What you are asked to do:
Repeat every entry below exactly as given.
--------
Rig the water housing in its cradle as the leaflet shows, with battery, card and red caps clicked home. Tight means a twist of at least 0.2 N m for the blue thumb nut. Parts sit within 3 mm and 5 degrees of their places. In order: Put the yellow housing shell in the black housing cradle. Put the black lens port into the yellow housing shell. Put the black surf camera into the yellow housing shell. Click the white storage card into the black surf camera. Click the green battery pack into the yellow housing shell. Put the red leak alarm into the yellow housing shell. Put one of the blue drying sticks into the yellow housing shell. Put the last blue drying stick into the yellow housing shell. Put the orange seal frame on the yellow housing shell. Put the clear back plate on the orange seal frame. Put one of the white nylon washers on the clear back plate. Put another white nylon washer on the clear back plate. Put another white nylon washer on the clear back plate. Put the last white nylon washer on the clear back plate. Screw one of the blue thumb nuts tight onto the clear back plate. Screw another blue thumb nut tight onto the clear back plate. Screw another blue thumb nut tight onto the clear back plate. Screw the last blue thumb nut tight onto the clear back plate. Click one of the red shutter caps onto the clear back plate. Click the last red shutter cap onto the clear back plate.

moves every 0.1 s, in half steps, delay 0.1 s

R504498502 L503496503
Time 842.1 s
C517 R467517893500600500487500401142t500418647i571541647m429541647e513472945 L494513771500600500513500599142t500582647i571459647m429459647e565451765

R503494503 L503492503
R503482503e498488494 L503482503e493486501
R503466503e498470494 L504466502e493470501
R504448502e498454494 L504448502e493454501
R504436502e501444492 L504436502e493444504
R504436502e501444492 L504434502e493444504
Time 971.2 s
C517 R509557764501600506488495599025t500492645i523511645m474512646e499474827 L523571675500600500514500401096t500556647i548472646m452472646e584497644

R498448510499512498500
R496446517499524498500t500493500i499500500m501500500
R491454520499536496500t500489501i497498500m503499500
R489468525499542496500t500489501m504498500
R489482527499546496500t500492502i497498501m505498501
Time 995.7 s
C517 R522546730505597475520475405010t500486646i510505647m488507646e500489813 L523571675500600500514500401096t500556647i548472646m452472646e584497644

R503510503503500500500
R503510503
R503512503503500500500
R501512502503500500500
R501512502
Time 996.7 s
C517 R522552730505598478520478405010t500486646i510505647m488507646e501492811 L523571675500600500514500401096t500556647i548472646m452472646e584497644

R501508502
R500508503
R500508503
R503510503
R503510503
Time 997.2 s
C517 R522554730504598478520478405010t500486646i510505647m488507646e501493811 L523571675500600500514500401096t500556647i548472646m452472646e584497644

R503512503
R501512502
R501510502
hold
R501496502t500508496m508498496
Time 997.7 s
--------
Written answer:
Rig the water housing in its cradle as the leaflet shows, with battery, card and red caps clicked home. Tight means a twist of at least 0.2 N m for the blue thumb nut. Parts sit within 3 mm and 5 degrees of their places. In order: Put the yellow housing shell in the black housing cradle. Put the black lens port into the yellow housing shell. Put the black surf camera into the yellow housing shell. Click the white storage card into the black surf camera. Click the green battery pack into the yellow housing shell. Put the red leak alarm into the yellow housing shell. Put one of the blue drying sticks into the yellow housing shell. Put the last blue drying stick into the yellow housing shell. Put the orange seal frame on the yellow housing shell. Put the clear back plate on the orange seal frame. Put one of the white nylon washers on the clear back plate. Put another white nylon washer on the clear back plate. Put another white nylon washer on the clear back plate. Put the last white nylon washer on the clear back plate. Screw one of the blue thumb nuts tight onto the clear back plate. Screw another blue thumb nut tight onto the clear back plate. Screw another blue thumb nut tight onto the clear back plate. Screw the last blue thumb nut tight onto the clear back plate. Click one of the red shutter caps onto the clear back plate. Click the last red shutter cap onto the clear back plate.

moves every 0.1 s, in half steps, delay 0.1 s

R504498502 L503496503
Time 842.1 s
C517 R467517893500600500487500401142t500418647i571541647m429541647e513472945 L494513771500600500513500599142t500582647i571459647m429459647e565451765

R503494503 L503492503
R503482503e498488494 L503482503e493486501
R503466503e498470494 L504466502e493470501
R504448502e498454494 L504448502e493454501
R504436502e501444492 L504436502e493444504
R504436502e501444492 L504434502e493444504
Time 971.2 s
C517 R509557764501600506488495599025t500492645i523511645m474512646e499474827 L523571675500600500514500401096t500556647i548472646m452472646e584497644

R498448510499512498500
R496446517499524498500t500493500i499500500m501500500
R491454520499536496500t500489501i497498500m503499500
R489468525499542496500t500489501m504498500
R489482527499546496500t500492502i497498501m505498501
Time 995.7 s
C517 R522546730505597475520475405010t500486646i510505647m488507646e500489813 L523571675500600500514500401096t500556647i548472646m452472646e584497644

R503510503503500500500
R503510503
R503512503503500500500
R501512502503500500500
R501512502
Time 996.7 s
C517 R522552730505598478520478405010t500486646i510505647m488507646e501492811 L523571675500600500514500401096t500556647i548472646m452472646e584497644

R501508502
R500508503
R500508503
R503510503
R503510503
Time 997.2 s
C517 R522554730504598478520478405010t500486646i510505647m488507646e501493811 L523571675500600500514500401096t500556647i548472646m452472646e584497644

R503512503
R501512502
R501510502
hold
R501496502t500508496m508498496
Time 997.7 s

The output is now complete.